With a sudden gesture, proud, yet half shy, she held out one hand, and he took it in his own hands, bronzed and brier scratched.
“I thought,” she said, withdrawing her fingers, “that I ought to give you an American ‘shake hands.’ I suppose you are wondering why we haven’t met before. There are reasons.”
She looked down at her scarlet skirt, touched a triangular tear in it, and, partly turning her head, raised her arms and twisted the tangled hair into a heavy burnished knot at her neck.
“You wear the costume of Lorraine,” he ventured.

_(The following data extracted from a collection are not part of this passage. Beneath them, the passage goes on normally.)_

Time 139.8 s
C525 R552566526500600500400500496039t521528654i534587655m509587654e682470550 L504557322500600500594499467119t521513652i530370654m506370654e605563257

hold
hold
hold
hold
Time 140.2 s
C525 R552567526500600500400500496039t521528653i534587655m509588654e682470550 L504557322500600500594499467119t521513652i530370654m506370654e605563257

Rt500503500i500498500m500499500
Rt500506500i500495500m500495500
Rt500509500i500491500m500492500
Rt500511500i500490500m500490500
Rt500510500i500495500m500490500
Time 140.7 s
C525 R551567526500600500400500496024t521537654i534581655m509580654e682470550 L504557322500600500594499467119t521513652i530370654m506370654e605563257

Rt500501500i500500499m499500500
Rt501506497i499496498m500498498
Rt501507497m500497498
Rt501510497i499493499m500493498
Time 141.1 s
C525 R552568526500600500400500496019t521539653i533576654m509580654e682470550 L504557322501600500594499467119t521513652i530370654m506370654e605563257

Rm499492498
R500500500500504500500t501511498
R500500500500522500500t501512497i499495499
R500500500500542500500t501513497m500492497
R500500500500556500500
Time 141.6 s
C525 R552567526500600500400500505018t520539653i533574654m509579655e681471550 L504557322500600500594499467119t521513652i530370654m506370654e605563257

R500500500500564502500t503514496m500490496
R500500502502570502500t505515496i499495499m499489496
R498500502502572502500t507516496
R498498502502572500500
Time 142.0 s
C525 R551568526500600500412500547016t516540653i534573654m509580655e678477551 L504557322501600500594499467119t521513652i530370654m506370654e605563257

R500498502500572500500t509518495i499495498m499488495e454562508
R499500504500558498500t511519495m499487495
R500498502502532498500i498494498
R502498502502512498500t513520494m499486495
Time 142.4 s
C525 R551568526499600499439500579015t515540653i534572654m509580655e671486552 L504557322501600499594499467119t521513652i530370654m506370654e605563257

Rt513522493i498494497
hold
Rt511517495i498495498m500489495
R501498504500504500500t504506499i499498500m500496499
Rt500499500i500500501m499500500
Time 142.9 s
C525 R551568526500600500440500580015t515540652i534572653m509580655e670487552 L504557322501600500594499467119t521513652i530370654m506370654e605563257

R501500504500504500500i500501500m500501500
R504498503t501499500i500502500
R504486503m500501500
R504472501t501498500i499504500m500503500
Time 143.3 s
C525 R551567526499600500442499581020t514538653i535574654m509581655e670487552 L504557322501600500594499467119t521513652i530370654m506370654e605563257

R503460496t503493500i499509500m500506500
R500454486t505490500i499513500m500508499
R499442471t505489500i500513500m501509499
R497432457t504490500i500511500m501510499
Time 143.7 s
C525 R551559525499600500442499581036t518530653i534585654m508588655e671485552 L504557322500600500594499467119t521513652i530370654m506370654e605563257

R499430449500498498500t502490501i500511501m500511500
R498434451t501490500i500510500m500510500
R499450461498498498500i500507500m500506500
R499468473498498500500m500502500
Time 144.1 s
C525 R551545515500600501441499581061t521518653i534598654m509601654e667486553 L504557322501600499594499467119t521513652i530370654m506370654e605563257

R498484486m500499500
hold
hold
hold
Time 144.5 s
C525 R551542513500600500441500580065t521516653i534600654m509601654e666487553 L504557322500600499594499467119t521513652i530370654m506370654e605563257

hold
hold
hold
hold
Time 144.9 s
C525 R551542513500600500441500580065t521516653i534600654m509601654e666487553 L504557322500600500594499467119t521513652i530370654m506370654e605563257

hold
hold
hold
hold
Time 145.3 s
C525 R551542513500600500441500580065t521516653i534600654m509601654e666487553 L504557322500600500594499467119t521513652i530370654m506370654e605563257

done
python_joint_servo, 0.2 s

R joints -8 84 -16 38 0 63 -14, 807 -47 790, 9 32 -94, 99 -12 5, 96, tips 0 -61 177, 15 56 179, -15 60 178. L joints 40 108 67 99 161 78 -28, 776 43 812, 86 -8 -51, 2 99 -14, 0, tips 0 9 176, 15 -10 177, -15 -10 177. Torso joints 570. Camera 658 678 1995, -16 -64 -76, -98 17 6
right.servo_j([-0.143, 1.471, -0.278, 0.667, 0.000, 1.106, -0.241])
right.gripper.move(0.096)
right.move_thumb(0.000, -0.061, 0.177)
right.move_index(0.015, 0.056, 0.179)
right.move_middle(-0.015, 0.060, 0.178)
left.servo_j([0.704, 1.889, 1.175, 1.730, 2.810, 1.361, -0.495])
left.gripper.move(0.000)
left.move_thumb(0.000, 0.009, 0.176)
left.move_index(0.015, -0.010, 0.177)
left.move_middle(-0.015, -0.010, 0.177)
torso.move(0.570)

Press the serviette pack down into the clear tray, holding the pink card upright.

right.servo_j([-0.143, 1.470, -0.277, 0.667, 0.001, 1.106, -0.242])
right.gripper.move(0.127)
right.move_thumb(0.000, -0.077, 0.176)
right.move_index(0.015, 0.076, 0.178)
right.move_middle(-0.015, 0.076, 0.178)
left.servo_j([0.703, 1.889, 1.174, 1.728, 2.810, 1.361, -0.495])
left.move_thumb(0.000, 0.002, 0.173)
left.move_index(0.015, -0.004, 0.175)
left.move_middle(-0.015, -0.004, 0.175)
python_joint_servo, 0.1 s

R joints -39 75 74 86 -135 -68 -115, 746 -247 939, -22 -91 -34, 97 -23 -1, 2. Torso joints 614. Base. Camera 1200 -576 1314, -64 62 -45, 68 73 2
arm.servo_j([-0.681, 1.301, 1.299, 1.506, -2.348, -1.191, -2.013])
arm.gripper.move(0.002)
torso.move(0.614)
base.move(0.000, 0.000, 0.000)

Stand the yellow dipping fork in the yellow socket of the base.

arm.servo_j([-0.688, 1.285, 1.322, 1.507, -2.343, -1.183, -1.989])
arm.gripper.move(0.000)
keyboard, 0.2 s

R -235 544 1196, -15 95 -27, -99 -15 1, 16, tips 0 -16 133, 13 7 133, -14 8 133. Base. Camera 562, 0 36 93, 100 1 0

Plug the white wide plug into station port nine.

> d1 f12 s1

“Is it not pretty? I love it. Alone in the house I always wear it, the scarlet skirts banded with black, the velvet bodice and silver chains — oh! he has broken my chain, too!”
He leaned on his gun, watching her, fascinated with the grace of her white fingers twisting her hair.
“To think that you should have first seen me so! What will they say at the Château Morteyn?”
“But I shall tell nobody,” laughed Marche.
“Then you are very honourable, and I thank you. Mon Dieu, they talk enough about me — you have heard them — do not deny it, Monsieur Marche. It is always, ‘Lorraine did this, Lorraine did that, Lorraine is shocking, Lorraine is silly, Lorraine—’ O Dieu! que sais’je! Poor Lorraine!”
“Poor Lorraine!” he repeated, solemnly. They both laughed outright.
“I know all about the house-party at the Château Morteyn,” she resumed, mending a tear in her velvet bodice with a hair-pin. “I was invited, as you probably know, Monsieur Marche; but I did not go, and doubtless the old vicomte is saying, ‘I wonder why Lorraine does not come?’ and Madame de Morteyn replies, ‘Lorraine is a very uncertain quantity, my dear’ — oh, I am sure that they are saying these things.”
“I think I heard some such dialogue yesterday,” said Marche, much amused. Lorraine raised her head and looked at him.
“You think I am a crazy child in tatters, neglected and wild as a falcon from the Vosges. I know you do. Everybody says so, and everybody pities me and my father. Why? Parbleu! he makes experiments with air-ships that they don’t understand. Voilà! As for me, I am more than happy. I have my forest and my fields; I have my horses and my books. I dress as I choose; I go where I choose. Am I not happy, Monsieur Marche?”